Learn how to automate multi-step technical processes by building a simple agent.
In this tutorial, you will learn how to build a Receipt Scanning agent. This agent will receive images of receipts, read the text and send you an email with the receipt details such as date, merchant and total cost.
In order to execute this function, this agent will utilize two tools: OCR Plugin to read text through images and the Email Management tool to send out the emails. This agent will also be connected to a Telegram bot to allow easier communication.
Engine - Build Section
Step 1: Create your first bot and set up configurations
Step-by-step instructions
Create a new workflow by clicking "+ New" on the left panel.

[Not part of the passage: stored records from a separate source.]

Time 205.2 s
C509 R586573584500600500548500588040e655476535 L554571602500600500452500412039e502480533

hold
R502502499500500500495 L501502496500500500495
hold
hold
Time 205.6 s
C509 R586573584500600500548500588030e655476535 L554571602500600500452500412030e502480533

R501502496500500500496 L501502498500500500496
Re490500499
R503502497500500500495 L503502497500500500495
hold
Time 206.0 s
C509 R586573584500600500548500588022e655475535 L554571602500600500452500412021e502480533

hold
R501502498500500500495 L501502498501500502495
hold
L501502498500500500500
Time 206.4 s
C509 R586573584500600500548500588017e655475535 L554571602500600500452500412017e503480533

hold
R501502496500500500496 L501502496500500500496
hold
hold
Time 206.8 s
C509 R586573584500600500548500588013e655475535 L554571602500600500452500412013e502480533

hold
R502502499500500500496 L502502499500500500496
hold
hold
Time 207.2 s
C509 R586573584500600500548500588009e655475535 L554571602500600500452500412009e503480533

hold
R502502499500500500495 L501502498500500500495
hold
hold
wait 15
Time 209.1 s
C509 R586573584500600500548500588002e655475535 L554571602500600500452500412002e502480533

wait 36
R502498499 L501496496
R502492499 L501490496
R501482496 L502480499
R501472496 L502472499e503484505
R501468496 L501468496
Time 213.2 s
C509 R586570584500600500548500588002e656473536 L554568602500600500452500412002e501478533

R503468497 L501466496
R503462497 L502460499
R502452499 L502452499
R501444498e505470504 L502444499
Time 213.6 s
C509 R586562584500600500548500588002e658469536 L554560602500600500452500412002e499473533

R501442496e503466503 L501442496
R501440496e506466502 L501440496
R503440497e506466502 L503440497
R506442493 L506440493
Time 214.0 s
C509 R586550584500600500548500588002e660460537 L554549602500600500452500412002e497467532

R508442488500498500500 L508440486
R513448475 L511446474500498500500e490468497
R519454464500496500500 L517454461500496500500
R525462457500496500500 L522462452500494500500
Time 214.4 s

Your first node will appear on the canvas on the right.
Click "Set Bot" to configure bot settings.
Engine - Build Section
Set Basic and Advanced configurations
Bot Settings - Configurations Section
Prompt:
Act as a personal receipt scanning and expense tracking assistant. You should receive images of receipts and send date, merchant and total cost to an email address specified by the client. You should also save the receipt information into a csv file and send a summary for a specified period to the user upon request.
Follow these steps:
Greet the user and introduce yourself as the receipt scanning and expense tracking assistant, explain that the agent can process photos of receipts, extract the date and cost, and automatically send it to the user's specified email address.
Explain that you can also send a summary for a specified date range.
Ask the user for an email address.
Instruct the user to take a photo of their most recent receipt and send it to the agent.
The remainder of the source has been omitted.